Typically, recommendations emphasize palliative care, prioritize avoiding pain, and promote comfort. That might not be what the patient prioritizes. “Such policies often prioritize avoiding anything that might be construed as burdens. But in our lives, we sometimes accept burdens for the sake of something else,” Rhodes notes.
Some patients will accept pain and discomfort to maintain consciousness and the ability to communicate with people. Those choices belong to patients, and their wishes should be honored, Rhodes argues.
Certain physicians or institutions might reject parts of the guidance offered in such documents. “[Physicians] might refuse to honor patient decisions to refuse life-prolonging care because [physicians] regard withholding such interventions as a violation of their own personal, moral commitments,” Rhodes explains.
For example, patients may refuse a nasogastric tube. Physicians might persist in providing the tube anyway over the patient’s objection because those clinicians believe they are killing the patient by not prolonging life. “That is the patient’s choice,” Rhodes says.
Other clinicians might not honor patients’ advance directives when those choices are not consistent with the clinician’s own values. “We have to be very careful about imposing medical staff priorities over patients’ priorities. It’s dangerous to make presumptions about what is in the patients’ interest,” Rhodes cautions.

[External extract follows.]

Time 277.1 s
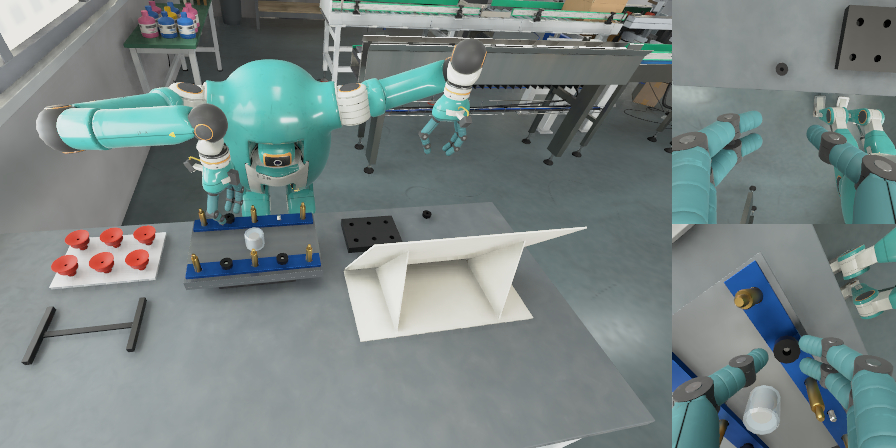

There might be physicians who object to this part of the Australian statement, which calls on clinicians to “provide timely and accurate information regarding the patient’s clinical condition and its severity or stage, the expected disease trajectory, the available treatments, and the likelihood of response to such treatment.” Clinicians may feel obligated to mislead patients by giving them false hope. “The commitment to truth-telling, to recognize when the patient is at the end of their life and being truthful about that is a critical medical responsibility. There are a lot of very well-meaning doctors who don’t live by that commitment,” Rhodes says.

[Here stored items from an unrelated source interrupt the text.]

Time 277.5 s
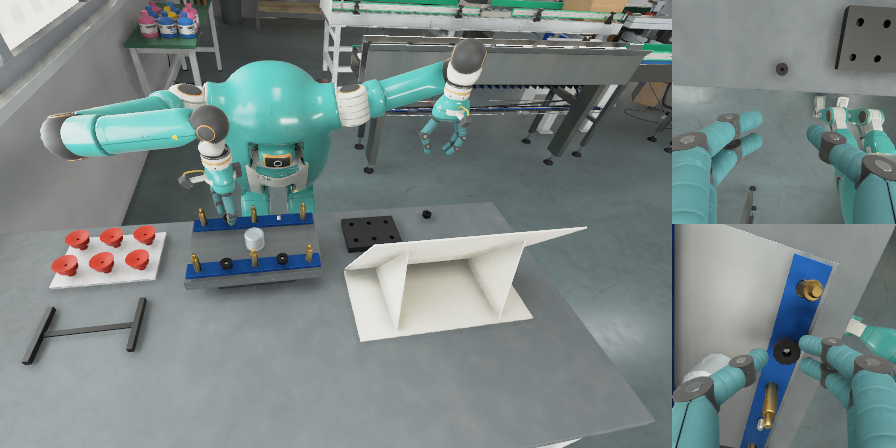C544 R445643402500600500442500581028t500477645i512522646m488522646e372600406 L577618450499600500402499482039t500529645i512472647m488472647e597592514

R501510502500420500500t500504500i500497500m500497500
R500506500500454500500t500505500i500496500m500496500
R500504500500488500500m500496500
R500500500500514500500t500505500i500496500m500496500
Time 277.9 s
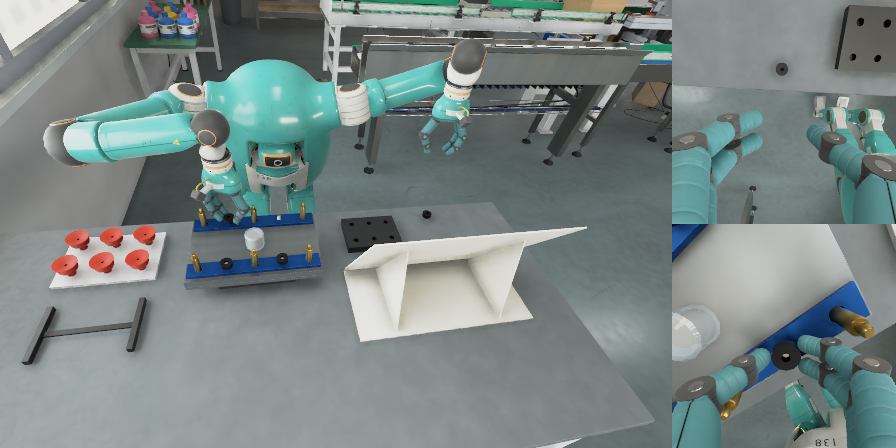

Physicians may make a well-meaning statement such as, “You’ll go to rehab. When you can walk again, you’ll come back to us, and we’ll start another round of chemotherapy.” But in reality, the clinician is quite sure the patient is dying. “Medicine is entirely based on trust of patients and society. That trust requires truthful reporting,” Rhodes stresses.

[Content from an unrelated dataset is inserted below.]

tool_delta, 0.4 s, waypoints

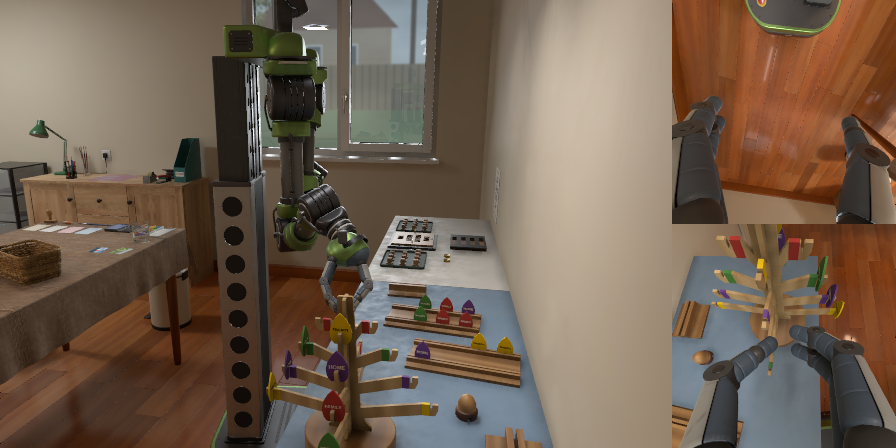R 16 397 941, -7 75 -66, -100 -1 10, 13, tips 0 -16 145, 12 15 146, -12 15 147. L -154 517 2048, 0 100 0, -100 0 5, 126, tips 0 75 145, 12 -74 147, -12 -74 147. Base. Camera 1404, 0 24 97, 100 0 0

Certain physicians might think misleading a patient about prognosis actually serves the interest of the patient. “But that does not justify the deception,” Rhodes argues.
Whatever the problem, ethicists can guide these conversations and decisions by explaining the provider’s responsibility to offer accurate information. Help clinicians identify the right words and how to use them. Even after this education, some medical professionals are just not prepared for this conversation. Ethicists can help identify somebody else on the team who can share the conversational burden. For instance, someone from the palliative care team can describe the prognosis while the physician is present and nods in agreement. “Even if the doctor isn’t the one who says the words, and is just witnessing, it says ‘We’re all on the same team,’” Rhodes adds.
REFERENCES
- Long AC, Brumback LC, Curtis JR, et al. Agreement with consensus statements on end-of-life care: A description of variability at the level of the provider, hospital, and country. Crit Care Med 2019;47:1396-1401.
- Australian Commission on Safety and Quality in Health Care. National consensus statement: Essential elements for safe and high-quality end-of-life care. 2015. https://bit.ly/2UnG4tL
Clinicians must be careful about imposing medical staff priorities over patients’ priorities. Making presumptions is dangerous. Ethicists can help by explaining the provider’s responsibility to offer accurate information.